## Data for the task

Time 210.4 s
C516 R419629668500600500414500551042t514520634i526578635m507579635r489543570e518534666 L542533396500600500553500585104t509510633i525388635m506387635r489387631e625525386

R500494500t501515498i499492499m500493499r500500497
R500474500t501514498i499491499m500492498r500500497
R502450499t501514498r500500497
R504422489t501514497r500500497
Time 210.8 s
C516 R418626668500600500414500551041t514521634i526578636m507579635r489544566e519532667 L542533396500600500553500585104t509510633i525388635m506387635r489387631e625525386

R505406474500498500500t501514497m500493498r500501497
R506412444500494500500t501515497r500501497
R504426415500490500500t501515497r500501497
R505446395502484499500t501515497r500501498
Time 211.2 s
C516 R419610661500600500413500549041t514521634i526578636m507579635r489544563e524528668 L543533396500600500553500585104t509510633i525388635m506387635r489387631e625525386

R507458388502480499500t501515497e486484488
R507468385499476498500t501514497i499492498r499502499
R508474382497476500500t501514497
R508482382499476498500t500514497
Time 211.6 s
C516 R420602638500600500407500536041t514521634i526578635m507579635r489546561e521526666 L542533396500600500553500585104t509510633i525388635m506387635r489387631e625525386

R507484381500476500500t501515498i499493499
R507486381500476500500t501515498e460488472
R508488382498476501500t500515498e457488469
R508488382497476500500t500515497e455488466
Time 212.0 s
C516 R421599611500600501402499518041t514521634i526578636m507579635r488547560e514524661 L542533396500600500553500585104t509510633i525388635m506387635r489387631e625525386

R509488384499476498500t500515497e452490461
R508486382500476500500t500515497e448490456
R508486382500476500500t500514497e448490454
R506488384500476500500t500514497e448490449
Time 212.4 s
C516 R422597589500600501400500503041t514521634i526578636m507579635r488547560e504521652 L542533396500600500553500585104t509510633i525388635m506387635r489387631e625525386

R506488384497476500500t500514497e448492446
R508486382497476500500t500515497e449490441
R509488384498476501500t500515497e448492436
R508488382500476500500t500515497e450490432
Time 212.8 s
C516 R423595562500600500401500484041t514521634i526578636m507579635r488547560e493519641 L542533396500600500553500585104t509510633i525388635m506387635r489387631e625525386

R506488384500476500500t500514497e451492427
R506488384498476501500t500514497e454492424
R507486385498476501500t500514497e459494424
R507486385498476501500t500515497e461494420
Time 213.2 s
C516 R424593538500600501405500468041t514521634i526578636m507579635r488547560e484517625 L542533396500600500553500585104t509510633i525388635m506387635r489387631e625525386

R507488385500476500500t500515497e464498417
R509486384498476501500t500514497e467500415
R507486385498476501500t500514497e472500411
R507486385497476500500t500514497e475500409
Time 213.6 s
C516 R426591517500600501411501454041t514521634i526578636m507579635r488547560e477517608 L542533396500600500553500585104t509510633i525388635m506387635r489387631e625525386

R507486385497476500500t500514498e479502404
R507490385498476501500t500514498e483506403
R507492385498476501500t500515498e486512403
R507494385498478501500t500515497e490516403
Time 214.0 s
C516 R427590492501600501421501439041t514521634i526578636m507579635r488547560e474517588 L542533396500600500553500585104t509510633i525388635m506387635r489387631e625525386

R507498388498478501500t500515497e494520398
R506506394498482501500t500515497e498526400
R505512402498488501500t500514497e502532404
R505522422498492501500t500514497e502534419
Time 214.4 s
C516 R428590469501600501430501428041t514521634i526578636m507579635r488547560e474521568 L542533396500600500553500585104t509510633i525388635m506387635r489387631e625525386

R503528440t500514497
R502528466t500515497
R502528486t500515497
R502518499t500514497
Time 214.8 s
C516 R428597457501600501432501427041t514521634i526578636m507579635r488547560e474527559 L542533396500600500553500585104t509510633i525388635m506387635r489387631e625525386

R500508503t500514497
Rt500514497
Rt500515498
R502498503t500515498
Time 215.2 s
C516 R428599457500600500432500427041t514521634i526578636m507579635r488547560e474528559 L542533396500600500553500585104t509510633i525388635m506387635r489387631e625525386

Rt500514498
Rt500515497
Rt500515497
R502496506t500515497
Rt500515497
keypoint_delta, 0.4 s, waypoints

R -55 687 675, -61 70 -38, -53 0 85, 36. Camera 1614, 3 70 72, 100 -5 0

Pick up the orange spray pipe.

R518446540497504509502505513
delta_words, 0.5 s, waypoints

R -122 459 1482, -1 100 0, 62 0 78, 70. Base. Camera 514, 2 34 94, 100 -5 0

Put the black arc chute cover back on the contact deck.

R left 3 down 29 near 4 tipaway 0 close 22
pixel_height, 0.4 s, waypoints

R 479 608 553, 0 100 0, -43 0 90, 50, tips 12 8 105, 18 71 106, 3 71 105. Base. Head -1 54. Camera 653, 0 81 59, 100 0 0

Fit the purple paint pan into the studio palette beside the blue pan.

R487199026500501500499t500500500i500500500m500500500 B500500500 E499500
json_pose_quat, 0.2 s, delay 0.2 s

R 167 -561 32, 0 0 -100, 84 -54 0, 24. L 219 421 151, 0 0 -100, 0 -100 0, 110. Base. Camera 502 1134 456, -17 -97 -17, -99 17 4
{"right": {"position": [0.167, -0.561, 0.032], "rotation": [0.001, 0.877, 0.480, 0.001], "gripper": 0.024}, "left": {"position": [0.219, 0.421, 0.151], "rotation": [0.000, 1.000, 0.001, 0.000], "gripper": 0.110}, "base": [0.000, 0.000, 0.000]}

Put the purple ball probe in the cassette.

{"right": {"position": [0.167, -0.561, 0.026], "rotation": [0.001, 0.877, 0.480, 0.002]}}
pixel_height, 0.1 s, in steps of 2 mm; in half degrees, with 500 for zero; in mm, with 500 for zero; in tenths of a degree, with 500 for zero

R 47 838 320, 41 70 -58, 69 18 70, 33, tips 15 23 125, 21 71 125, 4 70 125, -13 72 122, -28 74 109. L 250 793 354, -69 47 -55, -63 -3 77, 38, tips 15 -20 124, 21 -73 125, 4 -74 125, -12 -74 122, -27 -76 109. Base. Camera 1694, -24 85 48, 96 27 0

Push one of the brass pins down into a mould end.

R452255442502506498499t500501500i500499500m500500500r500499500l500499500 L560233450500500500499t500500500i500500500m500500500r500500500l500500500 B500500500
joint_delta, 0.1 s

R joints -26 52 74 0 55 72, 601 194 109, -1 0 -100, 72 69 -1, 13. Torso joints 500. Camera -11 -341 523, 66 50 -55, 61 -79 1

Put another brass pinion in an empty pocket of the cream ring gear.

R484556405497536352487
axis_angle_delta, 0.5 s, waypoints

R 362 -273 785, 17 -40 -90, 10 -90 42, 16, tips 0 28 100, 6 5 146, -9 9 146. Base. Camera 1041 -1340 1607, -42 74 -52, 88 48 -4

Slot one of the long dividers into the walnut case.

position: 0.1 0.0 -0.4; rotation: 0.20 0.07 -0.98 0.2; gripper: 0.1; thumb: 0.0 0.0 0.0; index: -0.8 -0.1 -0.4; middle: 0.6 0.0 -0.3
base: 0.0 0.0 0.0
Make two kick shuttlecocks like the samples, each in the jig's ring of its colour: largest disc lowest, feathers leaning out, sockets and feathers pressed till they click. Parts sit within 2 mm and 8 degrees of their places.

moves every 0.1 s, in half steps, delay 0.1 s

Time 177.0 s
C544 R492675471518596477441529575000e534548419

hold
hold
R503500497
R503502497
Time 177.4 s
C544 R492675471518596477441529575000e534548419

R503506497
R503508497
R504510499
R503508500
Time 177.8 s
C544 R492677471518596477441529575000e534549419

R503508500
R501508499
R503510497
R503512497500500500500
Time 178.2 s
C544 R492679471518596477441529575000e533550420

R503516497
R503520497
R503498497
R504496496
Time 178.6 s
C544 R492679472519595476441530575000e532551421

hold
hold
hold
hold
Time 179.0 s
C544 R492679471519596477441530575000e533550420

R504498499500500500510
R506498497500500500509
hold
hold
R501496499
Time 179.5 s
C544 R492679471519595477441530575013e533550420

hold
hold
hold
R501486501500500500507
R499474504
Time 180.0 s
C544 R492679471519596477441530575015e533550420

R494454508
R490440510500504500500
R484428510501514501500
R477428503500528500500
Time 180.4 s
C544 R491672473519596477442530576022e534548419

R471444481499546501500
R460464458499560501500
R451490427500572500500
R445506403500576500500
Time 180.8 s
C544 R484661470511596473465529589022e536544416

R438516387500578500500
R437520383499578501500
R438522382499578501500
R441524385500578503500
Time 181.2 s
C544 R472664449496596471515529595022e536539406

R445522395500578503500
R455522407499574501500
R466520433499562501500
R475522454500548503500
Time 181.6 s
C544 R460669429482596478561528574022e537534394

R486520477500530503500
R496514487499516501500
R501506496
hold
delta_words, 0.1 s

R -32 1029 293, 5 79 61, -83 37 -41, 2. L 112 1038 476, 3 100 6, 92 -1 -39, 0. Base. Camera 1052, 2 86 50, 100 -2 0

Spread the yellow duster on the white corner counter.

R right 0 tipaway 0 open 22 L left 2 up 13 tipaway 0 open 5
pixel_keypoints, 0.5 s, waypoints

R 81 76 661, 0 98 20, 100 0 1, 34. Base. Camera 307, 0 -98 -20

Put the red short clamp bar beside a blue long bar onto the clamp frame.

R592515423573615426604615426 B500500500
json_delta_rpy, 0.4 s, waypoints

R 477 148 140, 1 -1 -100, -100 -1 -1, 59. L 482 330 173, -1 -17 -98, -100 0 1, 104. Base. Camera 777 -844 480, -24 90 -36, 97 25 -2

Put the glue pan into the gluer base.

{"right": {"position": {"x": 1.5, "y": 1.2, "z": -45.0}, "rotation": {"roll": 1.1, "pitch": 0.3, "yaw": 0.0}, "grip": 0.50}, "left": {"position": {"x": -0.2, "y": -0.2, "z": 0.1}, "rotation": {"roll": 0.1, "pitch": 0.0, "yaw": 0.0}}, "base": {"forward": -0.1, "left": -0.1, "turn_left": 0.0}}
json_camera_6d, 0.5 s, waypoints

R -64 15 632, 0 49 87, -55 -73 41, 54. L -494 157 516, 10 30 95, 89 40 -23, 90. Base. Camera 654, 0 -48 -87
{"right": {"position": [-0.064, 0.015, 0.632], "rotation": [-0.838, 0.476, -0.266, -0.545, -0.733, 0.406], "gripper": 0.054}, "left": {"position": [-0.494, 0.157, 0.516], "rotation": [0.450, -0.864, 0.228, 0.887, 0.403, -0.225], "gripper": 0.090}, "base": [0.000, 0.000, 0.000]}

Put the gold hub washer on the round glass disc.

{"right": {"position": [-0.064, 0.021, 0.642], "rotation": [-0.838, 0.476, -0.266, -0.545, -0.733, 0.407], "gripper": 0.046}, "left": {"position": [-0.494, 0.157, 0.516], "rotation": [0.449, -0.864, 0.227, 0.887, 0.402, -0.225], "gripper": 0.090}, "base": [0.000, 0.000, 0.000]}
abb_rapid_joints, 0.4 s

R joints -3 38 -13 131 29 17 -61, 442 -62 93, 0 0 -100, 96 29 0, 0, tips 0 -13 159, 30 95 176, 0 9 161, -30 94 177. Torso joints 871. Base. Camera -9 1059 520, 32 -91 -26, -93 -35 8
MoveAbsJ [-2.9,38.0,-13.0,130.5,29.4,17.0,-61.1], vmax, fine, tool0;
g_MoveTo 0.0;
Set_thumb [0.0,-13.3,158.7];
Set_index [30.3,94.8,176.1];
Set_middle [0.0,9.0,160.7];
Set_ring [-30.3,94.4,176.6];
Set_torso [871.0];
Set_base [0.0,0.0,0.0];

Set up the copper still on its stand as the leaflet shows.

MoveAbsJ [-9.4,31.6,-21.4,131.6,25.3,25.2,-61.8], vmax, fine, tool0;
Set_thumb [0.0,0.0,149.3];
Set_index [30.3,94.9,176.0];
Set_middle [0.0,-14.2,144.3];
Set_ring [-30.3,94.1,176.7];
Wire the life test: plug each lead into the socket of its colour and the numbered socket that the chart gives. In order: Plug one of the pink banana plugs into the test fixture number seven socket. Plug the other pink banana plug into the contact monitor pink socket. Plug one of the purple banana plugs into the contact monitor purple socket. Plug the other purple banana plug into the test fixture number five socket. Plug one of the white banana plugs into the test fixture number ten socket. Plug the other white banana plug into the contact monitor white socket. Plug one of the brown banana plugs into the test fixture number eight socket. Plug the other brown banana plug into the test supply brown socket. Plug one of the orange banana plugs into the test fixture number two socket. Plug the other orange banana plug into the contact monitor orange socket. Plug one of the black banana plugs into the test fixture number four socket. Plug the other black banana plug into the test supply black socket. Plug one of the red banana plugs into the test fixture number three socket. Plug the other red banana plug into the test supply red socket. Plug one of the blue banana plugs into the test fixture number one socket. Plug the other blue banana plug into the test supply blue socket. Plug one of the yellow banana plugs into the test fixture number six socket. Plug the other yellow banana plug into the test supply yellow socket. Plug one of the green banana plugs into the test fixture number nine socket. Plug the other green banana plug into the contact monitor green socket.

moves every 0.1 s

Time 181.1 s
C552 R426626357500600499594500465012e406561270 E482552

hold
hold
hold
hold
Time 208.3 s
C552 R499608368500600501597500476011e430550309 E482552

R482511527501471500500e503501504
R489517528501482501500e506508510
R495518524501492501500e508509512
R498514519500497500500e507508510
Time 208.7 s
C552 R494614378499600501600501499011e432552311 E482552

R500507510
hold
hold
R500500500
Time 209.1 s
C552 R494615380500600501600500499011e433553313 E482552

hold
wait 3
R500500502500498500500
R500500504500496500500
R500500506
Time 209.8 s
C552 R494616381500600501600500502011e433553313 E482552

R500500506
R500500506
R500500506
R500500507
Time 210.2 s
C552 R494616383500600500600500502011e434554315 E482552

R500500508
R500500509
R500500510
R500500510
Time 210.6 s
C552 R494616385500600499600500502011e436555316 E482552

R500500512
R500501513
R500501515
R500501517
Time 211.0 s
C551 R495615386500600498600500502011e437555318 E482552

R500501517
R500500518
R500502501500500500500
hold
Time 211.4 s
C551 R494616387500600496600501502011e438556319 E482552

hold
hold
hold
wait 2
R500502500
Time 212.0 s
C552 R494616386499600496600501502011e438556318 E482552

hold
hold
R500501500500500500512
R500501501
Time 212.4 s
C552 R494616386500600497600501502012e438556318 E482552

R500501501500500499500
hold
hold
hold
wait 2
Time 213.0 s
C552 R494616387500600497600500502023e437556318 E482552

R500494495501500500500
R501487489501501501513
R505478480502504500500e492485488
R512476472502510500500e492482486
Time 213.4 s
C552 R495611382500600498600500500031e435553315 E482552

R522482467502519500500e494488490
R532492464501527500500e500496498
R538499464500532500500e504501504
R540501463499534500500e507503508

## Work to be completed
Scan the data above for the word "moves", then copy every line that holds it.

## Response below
moves every 0.1 s, in half steps, delay 0.1 s
moves every 0.1 s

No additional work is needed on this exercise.